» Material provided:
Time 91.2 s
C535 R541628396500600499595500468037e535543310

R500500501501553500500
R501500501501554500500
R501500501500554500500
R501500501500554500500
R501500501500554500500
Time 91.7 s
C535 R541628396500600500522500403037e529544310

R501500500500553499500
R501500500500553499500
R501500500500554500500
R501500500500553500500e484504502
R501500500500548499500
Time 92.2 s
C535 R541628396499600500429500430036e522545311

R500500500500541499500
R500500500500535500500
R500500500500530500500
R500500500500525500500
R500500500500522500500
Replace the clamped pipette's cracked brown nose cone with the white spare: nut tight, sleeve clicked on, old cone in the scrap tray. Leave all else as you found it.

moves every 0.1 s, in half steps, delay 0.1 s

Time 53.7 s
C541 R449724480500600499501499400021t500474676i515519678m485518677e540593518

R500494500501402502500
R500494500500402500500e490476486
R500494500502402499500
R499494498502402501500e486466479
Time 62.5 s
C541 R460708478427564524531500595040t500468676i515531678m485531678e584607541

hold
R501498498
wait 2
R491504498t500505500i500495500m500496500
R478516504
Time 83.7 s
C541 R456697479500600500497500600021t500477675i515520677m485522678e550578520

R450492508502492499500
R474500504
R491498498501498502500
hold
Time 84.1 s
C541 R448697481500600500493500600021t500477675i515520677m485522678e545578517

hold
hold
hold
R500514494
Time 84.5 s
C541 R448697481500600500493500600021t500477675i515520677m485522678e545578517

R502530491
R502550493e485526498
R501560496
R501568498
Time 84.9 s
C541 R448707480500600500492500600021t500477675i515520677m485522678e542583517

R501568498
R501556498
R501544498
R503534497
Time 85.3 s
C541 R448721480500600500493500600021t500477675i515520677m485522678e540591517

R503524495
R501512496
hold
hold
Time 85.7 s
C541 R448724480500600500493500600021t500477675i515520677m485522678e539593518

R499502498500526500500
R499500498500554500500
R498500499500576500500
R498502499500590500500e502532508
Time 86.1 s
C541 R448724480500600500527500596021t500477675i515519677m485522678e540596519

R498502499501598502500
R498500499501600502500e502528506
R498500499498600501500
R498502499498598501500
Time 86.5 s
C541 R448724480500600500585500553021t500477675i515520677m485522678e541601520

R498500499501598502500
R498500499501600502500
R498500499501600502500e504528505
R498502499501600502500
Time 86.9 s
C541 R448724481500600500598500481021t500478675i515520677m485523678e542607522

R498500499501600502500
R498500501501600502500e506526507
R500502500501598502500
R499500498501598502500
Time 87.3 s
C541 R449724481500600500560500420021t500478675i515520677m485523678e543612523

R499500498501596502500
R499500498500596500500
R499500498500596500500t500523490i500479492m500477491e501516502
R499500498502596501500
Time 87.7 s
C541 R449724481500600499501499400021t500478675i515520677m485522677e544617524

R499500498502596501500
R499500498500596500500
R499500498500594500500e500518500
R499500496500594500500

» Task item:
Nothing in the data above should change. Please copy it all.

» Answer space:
Time 91.2 s
C535 R541628396500600499595500468037e535543310

R500500501501553500500
R501500501501554500500
R501500501500554500500
R501500501500554500500
R501500501500554500500
Time 91.7 s
C535 R541628396500600500522500403037e529544310

R501500500500553499500
R501500500500553499500
R501500500500554500500
R501500500500553500500e484504502
R501500500500548499500
Time 92.2 s
C535 R541628396499600500429500430036e522545311

R500500500500541499500
R500500500500535500500
R500500500500530500500
R500500500500525500500
R500500500500522500500
Replace the clamped pipette's cracked brown nose cone with the white spare: nut tight, sleeve clicked on, old cone in the scrap tray. Leave all else as you found it.

moves every 0.1 s, in half steps, delay 0.1 s

Time 53.7 s
C541 R449724480500600499501499400021t500474676i515519678m485518677e540593518

R500494500501402502500
R500494500500402500500e490476486
R500494500502402499500
R499494498502402501500e486466479
Time 62.5 s
C541 R460708478427564524531500595040t500468676i515531678m485531678e584607541

hold
R501498498
wait 2
R491504498t500505500i500495500m500496500
R478516504
Time 83.7 s
C541 R456697479500600500497500600021t500477675i515520677m485522678e550578520

R450492508502492499500
R474500504
R491498498501498502500
hold
Time 84.1 s
C541 R448697481500600500493500600021t500477675i515520677m485522678e545578517

hold
hold
hold
R500514494
Time 84.5 s
C541 R448697481500600500493500600021t500477675i515520677m485522678e545578517

R502530491
R502550493e485526498
R501560496
R501568498
Time 84.9 s
C541 R448707480500600500492500600021t500477675i515520677m485522678e542583517

R501568498
R501556498
R501544498
R503534497
Time 85.3 s
C541 R448721480500600500493500600021t500477675i515520677m485522678e540591517

R503524495
R501512496
hold
hold
Time 85.7 s
C541 R448724480500600500493500600021t500477675i515520677m485522678e539593518

R499502498500526500500
R499500498500554500500
R498500499500576500500
R498502499500590500500e502532508
Time 86.1 s
C541 R448724480500600500527500596021t500477675i515519677m485522678e540596519

R498502499501598502500
R498500499501600502500e502528506
R498500499498600501500
R498502499498598501500
Time 86.5 s
C541 R448724480500600500585500553021t500477675i515520677m485522678e541601520

R498500499501598502500
R498500499501600502500
R498500499501600502500e504528505
R498502499501600502500
Time 86.9 s
C541 R448724481500600500598500481021t500478675i515520677m485523678e542607522

R498500499501600502500
R498500501501600502500e506526507
R500502500501598502500
R499500498501598502500
Time 87.3 s
C541 R449724481500600500560500420021t500478675i515520677m485523678e543612523

R499500498501596502500
R499500498500596500500
R499500498500596500500t500523490i500479492m500477491e501516502
R499500498502596501500
Time 87.7 s
C541 R449724481500600499501499400021t500478675i515520677m485522677e544617524

R499500498502596501500
R499500498500596500500
R499500498500594500500e500518500
R499500496500594500500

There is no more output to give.